Oscar Owes Moore!
Thanks Michael, for Making an Oscar Night to Remember.
For all the great build-up, for all the anticipation of Vanessa Redgravean pro-Arab rantings and Marlon Brandoesque substitute protests, for all the yammering about blacklisting politically active performers, last night's Oscar show was yet another time-bending dud, one of Hollywood's greatest anticlimaxes since Kevin Bacon's final dancing sequence in Footloose.
If the program served any purpose—including the entertainment of those of us dumb enough to watch the whole goddamned thing—it was to cement the fact that host Steve Martin's rise to prominence as a comedian on the strength of the 1977 cultural watershed album Let's Get Small owed more to widespread drug use during the Me Decade than to his actually being a laff riot. (What can you say about a funnyman who gets one-upped by über-straight man Academy of Motion Pictures Arts & Sciences President Frank Pierson? Martin introduced Pierson with the line, "Fashion experts say cleavage is in this year…" to which Pierson rejoined, "That's the last time I share a dressing room with that guy.")
The night's best moment was not even the amusing and all-too-brief grumblings surrounding documentary feature winner Michael Moore's antiwar messaging (more on that in a minute) or even the long-overdue appreciation showered upon a reluctant Peter O'Toole (whose paean to the U.S. of A. was as political in its way as Moore's comments). No, the high point was the public humiliation directed at the dwarfish Motion Picture Association of America President Jack Valenti, former special assistant to Lyndon Baines Johnson (Valenti is rumored to have been in charge of flushing during LBJ's notorious privy council meetings). In a burst of surprisingly inventive typecasting, the academy tapped the Under the Rainbow-stand-in-sized Valenti to hand out the Oscar for "Best Documentary Short Subject."

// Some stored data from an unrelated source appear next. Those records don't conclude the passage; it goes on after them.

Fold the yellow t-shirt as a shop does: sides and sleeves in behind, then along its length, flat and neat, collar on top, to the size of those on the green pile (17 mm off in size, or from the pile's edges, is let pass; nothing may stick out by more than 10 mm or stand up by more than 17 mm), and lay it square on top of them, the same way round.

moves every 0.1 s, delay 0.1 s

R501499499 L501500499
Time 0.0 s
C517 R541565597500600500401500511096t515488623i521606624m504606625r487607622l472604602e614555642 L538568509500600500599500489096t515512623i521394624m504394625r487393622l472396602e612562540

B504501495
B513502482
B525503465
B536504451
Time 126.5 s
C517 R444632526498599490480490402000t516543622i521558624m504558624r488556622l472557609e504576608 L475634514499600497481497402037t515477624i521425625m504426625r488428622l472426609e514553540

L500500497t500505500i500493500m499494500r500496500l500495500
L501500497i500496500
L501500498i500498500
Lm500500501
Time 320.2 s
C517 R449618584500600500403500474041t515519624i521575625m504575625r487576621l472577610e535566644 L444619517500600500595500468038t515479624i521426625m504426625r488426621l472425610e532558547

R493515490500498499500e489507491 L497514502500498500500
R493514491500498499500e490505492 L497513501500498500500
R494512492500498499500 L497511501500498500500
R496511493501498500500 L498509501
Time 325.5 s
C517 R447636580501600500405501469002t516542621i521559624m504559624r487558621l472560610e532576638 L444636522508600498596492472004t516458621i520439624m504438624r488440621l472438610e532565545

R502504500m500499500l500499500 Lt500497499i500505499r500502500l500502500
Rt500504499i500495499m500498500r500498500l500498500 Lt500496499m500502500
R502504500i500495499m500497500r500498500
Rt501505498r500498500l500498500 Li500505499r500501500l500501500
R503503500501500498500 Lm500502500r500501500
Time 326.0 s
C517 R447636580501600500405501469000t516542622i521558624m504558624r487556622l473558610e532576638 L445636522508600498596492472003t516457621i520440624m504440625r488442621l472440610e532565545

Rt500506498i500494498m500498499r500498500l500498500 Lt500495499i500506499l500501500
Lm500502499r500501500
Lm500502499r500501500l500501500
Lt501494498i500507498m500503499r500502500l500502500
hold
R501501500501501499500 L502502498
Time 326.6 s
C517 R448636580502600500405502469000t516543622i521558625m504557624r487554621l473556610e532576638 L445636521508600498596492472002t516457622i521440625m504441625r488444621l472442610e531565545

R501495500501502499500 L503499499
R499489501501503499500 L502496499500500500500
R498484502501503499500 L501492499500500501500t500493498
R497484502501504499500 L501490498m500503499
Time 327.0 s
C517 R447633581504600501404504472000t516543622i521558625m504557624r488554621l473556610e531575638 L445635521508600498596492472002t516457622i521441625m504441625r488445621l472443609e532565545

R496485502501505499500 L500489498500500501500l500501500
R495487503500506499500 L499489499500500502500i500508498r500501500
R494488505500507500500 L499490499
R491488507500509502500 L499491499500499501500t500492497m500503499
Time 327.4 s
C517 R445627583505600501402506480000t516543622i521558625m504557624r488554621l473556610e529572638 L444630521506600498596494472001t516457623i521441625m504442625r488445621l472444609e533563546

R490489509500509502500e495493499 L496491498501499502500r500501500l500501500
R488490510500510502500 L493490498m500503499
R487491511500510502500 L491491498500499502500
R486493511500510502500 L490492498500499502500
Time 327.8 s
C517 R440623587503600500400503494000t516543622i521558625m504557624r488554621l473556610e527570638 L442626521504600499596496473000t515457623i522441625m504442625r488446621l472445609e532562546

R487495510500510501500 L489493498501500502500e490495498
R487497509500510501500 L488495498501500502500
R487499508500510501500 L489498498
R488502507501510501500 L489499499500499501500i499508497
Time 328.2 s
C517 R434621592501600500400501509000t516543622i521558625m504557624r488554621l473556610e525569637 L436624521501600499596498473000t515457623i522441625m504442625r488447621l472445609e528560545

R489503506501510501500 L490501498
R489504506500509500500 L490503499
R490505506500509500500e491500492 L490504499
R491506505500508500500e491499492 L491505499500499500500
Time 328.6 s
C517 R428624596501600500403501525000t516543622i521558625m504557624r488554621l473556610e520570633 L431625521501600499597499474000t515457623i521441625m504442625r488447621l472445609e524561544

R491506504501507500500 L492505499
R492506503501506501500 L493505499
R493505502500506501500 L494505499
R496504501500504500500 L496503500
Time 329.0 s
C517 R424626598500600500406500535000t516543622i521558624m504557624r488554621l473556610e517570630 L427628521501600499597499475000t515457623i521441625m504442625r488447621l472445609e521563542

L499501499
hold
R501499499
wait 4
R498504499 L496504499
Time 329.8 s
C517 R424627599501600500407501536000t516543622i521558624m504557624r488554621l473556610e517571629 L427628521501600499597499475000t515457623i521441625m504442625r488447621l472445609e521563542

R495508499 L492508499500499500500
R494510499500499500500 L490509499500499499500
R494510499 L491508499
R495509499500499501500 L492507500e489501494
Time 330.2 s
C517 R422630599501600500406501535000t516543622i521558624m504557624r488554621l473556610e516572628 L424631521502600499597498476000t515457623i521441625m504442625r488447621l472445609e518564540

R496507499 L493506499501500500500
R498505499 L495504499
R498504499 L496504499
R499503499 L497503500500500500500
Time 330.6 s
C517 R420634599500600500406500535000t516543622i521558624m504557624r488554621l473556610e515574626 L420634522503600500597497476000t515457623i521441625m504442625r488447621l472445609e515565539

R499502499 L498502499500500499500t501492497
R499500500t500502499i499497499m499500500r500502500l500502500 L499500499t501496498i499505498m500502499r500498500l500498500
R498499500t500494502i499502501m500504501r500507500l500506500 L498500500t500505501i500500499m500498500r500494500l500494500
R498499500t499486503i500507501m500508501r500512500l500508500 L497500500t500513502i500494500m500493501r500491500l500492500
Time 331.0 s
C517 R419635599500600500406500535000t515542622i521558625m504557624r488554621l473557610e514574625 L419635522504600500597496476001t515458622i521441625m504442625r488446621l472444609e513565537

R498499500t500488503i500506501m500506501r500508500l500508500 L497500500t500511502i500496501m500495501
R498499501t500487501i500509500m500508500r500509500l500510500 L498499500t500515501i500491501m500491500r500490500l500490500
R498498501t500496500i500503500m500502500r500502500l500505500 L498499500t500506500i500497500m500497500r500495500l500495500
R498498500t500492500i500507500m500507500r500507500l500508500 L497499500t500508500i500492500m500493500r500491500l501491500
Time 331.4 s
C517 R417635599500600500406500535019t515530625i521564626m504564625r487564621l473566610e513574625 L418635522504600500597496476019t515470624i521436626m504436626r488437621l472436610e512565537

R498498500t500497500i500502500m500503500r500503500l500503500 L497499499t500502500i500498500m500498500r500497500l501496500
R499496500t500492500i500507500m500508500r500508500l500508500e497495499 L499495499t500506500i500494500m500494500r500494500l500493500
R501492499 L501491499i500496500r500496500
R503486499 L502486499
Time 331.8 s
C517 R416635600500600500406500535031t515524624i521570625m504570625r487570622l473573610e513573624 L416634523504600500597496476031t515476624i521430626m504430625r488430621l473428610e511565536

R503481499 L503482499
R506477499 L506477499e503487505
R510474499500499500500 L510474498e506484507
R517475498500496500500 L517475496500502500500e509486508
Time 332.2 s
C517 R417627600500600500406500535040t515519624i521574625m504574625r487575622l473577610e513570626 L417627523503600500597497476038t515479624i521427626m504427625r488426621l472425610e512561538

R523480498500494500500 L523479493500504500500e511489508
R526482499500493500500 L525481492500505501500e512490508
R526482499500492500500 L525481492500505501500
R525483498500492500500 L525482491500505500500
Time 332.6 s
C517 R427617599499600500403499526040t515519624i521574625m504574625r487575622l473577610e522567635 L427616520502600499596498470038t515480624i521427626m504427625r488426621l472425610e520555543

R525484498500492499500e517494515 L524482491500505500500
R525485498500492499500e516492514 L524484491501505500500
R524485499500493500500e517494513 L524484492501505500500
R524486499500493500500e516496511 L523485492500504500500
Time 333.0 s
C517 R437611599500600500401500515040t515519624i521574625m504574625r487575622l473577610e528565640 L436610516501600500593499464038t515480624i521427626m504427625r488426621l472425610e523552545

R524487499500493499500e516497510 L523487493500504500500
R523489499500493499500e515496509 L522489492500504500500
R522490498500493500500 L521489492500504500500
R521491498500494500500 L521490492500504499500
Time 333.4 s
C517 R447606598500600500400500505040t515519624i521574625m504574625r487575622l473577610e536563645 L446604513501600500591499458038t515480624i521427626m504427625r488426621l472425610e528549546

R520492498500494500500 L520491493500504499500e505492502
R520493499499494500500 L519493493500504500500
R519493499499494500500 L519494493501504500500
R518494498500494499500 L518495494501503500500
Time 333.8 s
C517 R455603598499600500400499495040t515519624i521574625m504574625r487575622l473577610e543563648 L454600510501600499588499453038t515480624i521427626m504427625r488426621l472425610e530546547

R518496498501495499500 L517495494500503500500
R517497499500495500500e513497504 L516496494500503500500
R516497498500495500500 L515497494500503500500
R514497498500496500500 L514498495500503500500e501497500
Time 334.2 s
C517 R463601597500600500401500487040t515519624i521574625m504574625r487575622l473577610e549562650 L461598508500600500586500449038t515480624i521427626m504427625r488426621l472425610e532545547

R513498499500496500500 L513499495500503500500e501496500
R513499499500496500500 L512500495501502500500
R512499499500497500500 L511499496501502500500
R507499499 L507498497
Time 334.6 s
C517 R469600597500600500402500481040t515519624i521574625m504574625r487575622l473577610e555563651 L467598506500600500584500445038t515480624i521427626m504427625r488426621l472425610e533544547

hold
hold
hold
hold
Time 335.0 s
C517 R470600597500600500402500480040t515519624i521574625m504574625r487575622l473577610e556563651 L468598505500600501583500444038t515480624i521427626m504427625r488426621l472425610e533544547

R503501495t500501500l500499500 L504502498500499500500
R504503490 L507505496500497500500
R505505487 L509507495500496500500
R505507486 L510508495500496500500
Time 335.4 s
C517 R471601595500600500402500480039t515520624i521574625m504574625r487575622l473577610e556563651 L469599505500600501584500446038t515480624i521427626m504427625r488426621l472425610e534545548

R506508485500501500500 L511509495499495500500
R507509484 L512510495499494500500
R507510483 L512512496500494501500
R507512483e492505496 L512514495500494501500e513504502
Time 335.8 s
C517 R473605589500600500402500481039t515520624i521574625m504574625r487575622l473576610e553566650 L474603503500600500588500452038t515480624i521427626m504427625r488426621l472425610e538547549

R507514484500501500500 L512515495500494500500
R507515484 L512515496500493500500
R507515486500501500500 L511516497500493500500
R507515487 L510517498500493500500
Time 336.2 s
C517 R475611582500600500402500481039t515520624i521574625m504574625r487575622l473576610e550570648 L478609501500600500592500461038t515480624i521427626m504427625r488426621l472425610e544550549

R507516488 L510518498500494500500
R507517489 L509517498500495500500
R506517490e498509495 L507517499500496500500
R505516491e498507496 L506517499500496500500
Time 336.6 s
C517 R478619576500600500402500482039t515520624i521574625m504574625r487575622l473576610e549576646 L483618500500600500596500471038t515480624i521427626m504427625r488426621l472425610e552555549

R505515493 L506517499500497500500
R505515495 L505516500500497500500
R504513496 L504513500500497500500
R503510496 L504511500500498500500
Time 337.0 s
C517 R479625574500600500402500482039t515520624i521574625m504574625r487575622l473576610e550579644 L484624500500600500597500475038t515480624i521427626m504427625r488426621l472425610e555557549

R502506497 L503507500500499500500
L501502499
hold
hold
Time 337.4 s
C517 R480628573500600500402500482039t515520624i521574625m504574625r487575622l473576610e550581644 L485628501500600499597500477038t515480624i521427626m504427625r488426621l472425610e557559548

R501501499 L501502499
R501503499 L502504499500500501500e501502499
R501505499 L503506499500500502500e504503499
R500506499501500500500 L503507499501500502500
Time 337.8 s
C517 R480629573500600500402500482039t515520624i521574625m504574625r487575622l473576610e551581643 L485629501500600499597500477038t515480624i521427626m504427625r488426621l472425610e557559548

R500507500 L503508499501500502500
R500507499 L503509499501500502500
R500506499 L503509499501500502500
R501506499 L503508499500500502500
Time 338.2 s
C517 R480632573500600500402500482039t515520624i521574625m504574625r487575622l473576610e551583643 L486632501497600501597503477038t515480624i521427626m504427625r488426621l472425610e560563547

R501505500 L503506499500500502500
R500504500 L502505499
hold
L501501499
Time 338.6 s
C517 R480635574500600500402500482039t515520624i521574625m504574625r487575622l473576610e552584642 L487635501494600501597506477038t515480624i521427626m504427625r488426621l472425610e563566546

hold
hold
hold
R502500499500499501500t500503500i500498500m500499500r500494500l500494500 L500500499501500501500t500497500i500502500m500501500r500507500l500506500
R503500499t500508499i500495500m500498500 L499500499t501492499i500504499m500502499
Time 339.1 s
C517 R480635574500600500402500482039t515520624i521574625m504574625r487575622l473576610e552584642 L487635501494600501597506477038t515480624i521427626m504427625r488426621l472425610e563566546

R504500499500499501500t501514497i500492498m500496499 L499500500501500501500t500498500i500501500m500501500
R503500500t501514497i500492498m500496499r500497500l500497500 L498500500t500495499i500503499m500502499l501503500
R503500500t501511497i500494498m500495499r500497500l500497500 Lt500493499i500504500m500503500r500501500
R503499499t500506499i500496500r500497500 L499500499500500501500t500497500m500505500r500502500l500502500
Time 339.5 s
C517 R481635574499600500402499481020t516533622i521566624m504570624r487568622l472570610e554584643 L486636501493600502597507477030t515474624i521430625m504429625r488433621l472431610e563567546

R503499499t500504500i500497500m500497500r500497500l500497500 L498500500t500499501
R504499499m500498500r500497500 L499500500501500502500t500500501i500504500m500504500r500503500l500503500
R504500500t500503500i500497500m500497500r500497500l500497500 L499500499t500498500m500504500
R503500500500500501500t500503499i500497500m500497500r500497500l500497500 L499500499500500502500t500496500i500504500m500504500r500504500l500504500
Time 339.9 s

But to get back to Michael Moore, who was loudly booed during his acceptance speech: This viewer, who shares Moore's antiwar sentiments in general but has nothing else in common politically with the left's weeping clown, wants to thank him for giving me what I tuned in to see: at least one moment of drama and tension.
Against a backdrop of musical numbers so mortifying they could have been the death-causing film at the center of last year's horror flick The Ring and half-baked peacenik sentiments (presenter Gael Garcia Bernal hid behind Stalinist artist Frida Kahlo, insisting that "if Frida was alive, she'd be on our side, against war"), Moore laid his beliefs on the line and took his lumps. His arguments may be as misguided and "fictitious" as his documentaries, but he alone seemed willing to say unambivalently what he thought.
Equally important, in an industry that sends more moralistic messages than the Vatican branch of Western Union, Moore had the tactlessness to force the issue at precisely the worst moment. Like Richard Gere's '93 shoutout to Red China or the flap around Elia Kazan's 1999 lifetime achievement award, we'll remember Moore's Oscar night antics far longer than we'll remember what film won best picture this year—or any of Moore's movies, for that matter. Which should count for something.